Untitled

from ortools.linear_solver import pywraplp

def calculate_distance(point1, point2):
    return ((point1[0] - point2[0]) ** 2 + (point1[1] - point2[1]) ** 2) ** 0.5

def tsp_integer_programming(points):
    num_points = len(points)
    distances = [[calculate_distance(points[i], points[j]) for j in range(num_points)] for i in range(num_points)]

    # Создание солвера
    solver = pywraplp.Solver.CreateSolver('SCIP')

    # Создание переменных: x[i, j] равно 1, если путь из города i в город j присутствует в маршруте
    x = {}
    for i in range(num_points):
        for j in range(num_points):
            if i != j:
                x[i, j] = solver.BoolVar(f'x_{i}_{j}')

    # Ограничения: каждый город должен быть посещен только один раз
    for i in range(num_points):
        solver.Add(solver.Sum([x[i, j] for j in range(num_points) if i != j]) == 1)

    # Ограничения: каждый город должен быть покинут только один раз
    for j in range(num_points):
        solver.Add(solver.Sum([x[i, j] for i in range(num_points) if i != j]) == 1)

    # Ограничения: устранение подциклов
    u = [solver.IntVar(1, num_points - 1, f'u_{i}') for i in range(num_points)]
    for i in range(1, num_points):
        for j in range(1, num_points):
            if i != j:
                solver.Add(u[i] - u[j] + (num_points - 1) * x[i, j] <= num_points - 2)

    # Целевая функция: минимизация суммарного расстояния
    solver.Minimize(solver.Sum([distances[i][j] * x[i, j] for i in range(num_points) for j in range(num_points) if i != j]))

    # Решение задачи
    status = solver.Solve()

    # Получение оптимального пути и минимального расстояния
    optimal_order = []
    if status == pywraplp.Solver.OPTIMAL:
        current_city = 0
        while True:
            optimal_order.append(current_city)
            next_city_found = False
            for j in range(num_points):
                if j != current_city and x[current_city, j].solution_value() == 1:
                    current_city = j
                    next_city_found = True
                    break
            if not next_city_found or current_city == 0:
                break

    min_distance = sum(distances[optimal_order[i]][optimal_order[i + 1]] for i in range(num_points - 1))
    min_distance += distances[optimal_order[-1]][optimal_order[0]]

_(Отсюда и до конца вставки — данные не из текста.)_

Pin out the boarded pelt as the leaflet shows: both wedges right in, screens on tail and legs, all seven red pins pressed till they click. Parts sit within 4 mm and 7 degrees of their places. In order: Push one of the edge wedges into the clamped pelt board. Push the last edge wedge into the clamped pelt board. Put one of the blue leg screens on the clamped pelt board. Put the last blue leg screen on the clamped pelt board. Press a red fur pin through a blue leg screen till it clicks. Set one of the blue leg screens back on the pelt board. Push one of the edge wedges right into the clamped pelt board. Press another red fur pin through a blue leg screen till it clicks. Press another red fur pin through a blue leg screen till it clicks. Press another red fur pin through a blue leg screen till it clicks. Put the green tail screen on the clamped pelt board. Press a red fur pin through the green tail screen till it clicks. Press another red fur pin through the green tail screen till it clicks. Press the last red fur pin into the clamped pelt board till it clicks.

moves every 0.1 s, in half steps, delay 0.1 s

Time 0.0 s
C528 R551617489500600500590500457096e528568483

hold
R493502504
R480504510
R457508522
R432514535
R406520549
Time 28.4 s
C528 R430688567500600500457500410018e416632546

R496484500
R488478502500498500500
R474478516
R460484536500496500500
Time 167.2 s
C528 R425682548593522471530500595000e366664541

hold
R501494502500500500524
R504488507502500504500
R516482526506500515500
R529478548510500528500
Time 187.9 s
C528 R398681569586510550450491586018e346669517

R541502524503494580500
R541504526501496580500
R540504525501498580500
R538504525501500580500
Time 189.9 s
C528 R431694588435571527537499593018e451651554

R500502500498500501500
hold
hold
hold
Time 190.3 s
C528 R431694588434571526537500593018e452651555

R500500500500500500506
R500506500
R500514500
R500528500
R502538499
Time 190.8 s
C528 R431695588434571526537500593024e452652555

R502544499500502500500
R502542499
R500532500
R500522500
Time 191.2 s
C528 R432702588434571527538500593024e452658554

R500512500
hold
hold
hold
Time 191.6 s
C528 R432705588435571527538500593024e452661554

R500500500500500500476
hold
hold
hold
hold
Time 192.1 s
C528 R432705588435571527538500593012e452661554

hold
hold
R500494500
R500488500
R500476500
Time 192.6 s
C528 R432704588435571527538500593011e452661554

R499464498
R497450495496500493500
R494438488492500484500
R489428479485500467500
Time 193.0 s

    return optimal_order, min_distance

def input_points(num_points):
    points = []
    for i in range(num_points):
        x, y = map(float, input(f"Введите координаты точки {i+1} (x y): ").split())
        points.append((x, y))
    return points


num_points = int(input("Введите количество точек: "))
points = input_points(num_points)

optimal_order, min_distance = tsp_integer_programming(points)
modified_order = [x + 1 for x in optimal_order]
print("Оптимальный путь:", modified_order)
print("Расстояние:", round(min_distance, 2))